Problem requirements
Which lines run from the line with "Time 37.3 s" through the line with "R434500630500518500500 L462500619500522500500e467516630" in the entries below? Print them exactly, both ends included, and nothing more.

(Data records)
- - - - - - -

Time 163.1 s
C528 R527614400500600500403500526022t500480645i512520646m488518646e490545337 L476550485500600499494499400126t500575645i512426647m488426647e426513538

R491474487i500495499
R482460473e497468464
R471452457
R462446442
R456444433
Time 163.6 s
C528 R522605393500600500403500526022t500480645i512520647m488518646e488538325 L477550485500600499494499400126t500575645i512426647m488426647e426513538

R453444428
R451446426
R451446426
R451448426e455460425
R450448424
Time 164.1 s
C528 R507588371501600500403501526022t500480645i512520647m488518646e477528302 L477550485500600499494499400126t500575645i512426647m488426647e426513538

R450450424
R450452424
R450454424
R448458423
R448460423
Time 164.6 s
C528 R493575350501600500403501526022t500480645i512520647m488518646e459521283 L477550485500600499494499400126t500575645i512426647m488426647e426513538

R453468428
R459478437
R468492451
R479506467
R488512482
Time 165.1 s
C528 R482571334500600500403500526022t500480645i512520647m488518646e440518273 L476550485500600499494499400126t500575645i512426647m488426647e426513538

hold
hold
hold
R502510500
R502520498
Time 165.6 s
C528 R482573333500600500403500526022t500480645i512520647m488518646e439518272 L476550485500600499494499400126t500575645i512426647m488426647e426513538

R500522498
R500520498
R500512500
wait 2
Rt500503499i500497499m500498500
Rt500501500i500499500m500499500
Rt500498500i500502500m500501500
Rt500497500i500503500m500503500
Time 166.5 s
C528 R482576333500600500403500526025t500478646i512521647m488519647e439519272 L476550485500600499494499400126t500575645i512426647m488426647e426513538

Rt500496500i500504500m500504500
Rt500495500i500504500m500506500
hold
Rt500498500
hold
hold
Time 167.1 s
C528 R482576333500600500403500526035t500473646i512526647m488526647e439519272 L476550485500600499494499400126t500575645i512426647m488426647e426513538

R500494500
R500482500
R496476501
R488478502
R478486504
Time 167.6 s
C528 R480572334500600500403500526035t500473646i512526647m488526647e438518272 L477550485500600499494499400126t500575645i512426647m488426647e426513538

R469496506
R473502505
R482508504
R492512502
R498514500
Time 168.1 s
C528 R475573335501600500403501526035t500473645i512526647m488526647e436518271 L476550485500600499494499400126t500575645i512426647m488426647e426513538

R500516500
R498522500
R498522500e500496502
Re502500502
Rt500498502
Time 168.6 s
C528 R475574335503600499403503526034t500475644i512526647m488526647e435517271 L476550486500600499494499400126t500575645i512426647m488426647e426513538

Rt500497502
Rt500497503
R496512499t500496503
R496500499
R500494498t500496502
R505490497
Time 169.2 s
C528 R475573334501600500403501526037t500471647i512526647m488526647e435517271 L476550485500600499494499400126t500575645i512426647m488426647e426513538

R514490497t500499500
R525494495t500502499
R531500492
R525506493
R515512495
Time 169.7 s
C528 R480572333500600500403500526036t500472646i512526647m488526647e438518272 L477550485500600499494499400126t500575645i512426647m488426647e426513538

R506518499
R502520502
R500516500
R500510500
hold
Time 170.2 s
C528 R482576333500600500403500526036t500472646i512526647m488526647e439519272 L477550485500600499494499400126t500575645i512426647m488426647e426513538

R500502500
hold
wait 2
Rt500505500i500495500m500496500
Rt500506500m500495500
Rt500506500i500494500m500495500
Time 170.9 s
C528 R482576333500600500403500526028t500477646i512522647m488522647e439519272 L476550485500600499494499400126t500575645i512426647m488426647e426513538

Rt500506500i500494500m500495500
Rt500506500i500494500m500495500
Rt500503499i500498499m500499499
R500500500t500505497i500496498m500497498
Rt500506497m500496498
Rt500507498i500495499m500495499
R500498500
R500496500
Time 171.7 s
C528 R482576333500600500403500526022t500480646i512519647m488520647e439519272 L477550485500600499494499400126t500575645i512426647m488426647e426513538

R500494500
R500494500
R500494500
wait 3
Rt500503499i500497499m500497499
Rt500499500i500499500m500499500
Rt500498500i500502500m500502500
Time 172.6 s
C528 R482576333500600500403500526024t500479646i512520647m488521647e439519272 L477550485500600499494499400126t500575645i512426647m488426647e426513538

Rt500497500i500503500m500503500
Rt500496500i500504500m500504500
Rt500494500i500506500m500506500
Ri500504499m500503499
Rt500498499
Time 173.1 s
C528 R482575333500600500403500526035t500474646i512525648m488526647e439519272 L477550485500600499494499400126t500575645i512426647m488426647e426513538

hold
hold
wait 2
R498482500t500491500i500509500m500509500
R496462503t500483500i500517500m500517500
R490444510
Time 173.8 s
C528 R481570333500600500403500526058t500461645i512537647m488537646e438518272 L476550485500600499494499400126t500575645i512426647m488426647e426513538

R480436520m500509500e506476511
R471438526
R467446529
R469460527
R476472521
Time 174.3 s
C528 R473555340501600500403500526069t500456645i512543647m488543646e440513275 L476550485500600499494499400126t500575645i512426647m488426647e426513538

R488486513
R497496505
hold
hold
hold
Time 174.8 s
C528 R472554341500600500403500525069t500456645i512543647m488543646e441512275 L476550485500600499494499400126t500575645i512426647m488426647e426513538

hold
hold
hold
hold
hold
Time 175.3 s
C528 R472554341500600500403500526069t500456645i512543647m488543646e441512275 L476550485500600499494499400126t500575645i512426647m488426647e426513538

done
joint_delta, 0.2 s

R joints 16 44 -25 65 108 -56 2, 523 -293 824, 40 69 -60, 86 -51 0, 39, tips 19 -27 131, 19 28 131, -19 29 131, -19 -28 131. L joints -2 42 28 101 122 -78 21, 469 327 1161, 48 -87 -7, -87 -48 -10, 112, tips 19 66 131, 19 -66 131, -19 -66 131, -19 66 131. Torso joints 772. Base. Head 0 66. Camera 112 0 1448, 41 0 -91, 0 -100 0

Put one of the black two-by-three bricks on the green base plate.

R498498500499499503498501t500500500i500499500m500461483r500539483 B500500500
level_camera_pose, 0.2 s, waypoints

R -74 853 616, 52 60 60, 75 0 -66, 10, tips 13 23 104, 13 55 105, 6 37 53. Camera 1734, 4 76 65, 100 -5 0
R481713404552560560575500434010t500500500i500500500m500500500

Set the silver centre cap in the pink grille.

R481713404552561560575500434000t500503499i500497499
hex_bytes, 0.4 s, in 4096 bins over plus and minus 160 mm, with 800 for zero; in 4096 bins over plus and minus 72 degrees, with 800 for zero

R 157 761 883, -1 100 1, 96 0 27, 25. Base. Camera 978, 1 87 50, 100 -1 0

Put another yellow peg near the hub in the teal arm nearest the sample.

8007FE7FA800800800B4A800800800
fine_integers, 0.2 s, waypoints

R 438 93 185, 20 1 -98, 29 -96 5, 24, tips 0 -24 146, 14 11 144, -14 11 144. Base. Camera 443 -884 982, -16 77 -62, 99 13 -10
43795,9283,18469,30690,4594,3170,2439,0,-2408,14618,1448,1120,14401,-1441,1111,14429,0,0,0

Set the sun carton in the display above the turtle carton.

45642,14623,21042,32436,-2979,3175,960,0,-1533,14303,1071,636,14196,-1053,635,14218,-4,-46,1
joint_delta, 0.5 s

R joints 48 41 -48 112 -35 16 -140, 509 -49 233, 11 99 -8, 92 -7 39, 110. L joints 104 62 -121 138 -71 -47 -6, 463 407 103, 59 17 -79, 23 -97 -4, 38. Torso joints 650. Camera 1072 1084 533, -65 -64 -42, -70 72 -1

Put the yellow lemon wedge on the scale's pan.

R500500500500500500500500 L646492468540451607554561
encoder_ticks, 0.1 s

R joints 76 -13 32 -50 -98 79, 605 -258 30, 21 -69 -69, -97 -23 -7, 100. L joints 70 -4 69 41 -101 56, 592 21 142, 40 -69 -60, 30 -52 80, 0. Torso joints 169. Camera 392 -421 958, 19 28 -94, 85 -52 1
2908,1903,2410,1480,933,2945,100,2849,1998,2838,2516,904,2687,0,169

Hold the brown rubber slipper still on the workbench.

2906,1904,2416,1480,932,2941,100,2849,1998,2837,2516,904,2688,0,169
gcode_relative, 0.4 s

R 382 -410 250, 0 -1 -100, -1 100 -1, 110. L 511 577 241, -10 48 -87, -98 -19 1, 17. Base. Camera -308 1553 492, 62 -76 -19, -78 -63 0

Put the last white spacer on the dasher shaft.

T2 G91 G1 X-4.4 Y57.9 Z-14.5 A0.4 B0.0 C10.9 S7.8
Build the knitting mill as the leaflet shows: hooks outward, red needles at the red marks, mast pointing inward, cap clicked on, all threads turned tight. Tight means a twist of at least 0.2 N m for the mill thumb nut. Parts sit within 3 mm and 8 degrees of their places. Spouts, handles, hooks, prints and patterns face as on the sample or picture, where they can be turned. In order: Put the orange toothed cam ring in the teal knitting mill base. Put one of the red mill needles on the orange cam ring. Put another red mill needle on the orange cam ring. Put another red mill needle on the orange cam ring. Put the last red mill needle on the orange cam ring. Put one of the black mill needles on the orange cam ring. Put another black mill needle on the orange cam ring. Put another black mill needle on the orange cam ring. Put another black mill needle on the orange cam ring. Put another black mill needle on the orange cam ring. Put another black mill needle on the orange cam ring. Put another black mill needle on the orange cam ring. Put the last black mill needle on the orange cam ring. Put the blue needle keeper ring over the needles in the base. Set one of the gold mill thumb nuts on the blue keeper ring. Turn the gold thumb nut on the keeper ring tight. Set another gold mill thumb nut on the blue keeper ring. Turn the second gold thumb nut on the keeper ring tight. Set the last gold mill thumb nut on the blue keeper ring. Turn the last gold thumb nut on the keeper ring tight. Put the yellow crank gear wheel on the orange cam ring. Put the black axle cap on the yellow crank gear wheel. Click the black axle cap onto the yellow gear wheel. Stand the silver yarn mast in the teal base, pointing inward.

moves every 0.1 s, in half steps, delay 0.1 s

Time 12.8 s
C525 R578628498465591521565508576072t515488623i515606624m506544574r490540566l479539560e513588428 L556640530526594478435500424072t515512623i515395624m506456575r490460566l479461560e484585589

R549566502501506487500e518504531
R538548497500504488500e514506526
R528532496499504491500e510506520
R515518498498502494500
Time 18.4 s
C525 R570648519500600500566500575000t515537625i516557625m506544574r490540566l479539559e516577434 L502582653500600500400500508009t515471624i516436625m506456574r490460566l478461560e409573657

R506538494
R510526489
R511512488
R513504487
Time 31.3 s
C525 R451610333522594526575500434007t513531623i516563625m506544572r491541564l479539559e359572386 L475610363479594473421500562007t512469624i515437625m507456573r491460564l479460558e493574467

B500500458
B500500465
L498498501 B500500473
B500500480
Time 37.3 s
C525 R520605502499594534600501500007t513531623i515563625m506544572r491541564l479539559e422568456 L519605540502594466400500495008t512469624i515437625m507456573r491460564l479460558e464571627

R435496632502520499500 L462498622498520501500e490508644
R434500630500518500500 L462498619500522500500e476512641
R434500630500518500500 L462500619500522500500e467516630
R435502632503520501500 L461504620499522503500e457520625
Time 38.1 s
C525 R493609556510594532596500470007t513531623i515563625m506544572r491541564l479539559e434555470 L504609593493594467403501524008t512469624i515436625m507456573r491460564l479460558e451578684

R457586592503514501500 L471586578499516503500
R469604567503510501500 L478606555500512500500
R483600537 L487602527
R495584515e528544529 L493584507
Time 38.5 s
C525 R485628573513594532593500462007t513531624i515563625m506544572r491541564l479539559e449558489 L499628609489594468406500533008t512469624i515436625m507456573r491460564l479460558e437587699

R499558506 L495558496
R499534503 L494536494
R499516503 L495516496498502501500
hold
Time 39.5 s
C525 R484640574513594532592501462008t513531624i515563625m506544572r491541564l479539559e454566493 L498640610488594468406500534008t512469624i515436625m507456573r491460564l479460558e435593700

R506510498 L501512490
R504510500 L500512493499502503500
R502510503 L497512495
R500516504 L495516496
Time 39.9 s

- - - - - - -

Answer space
Time 37.3 s
C525 R520605502499594534600501500007t513531623i515563625m506544572r491541564l479539559e422568456 L519605540502594466400500495008t512469624i515437625m507456573r491460564l479460558e464571627

R435496632502520499500 L462498622498520501500e490508644
R434500630500518500500 L462498619500522500500e476512641
R434500630500518500500 L462500619500522500500e467516630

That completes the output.